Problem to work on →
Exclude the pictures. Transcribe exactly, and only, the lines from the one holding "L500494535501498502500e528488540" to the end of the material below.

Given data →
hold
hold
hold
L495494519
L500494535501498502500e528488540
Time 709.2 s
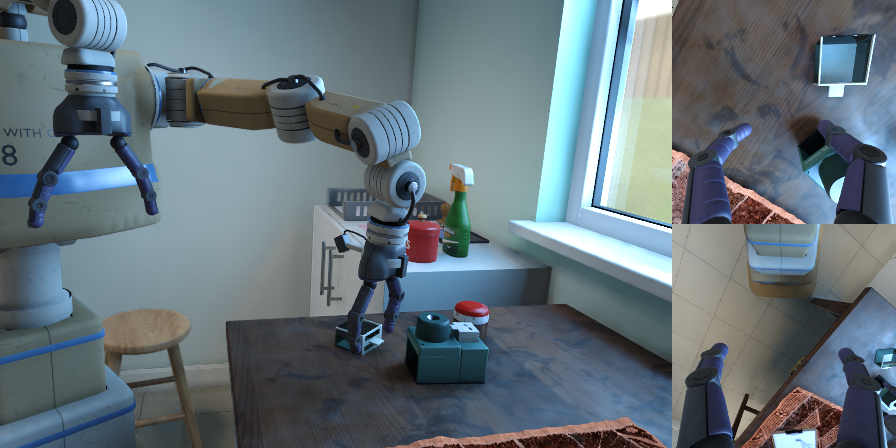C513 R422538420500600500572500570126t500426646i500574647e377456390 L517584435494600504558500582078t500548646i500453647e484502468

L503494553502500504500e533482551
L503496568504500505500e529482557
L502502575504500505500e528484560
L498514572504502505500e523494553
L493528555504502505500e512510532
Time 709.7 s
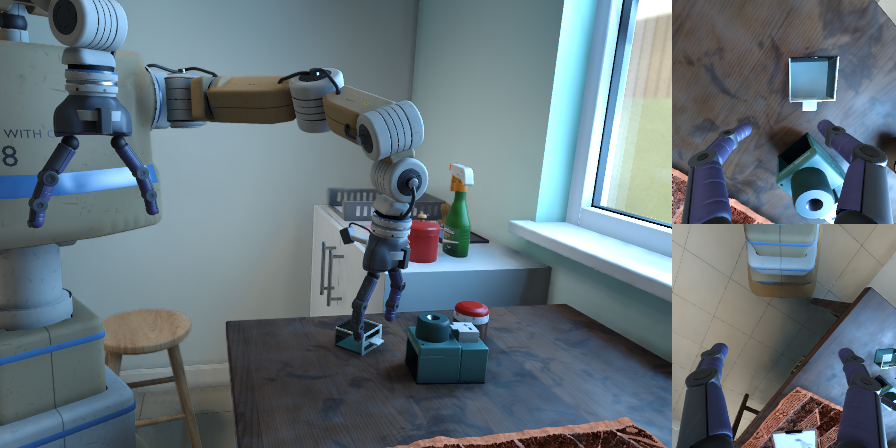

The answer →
L500494535501498502500e528488540
Time 709.2 s
C513 R422538420500600500572500570126t500426646i500574647e377456390 L517584435494600504558500582078t500548646i500453647e484502468

L503494553502500504500e533482551
L503496568504500505500e529482557
L502502575504500505500e528484560
L498514572504502505500e523494553
L493528555504502505500e512510532
Time 709.7 s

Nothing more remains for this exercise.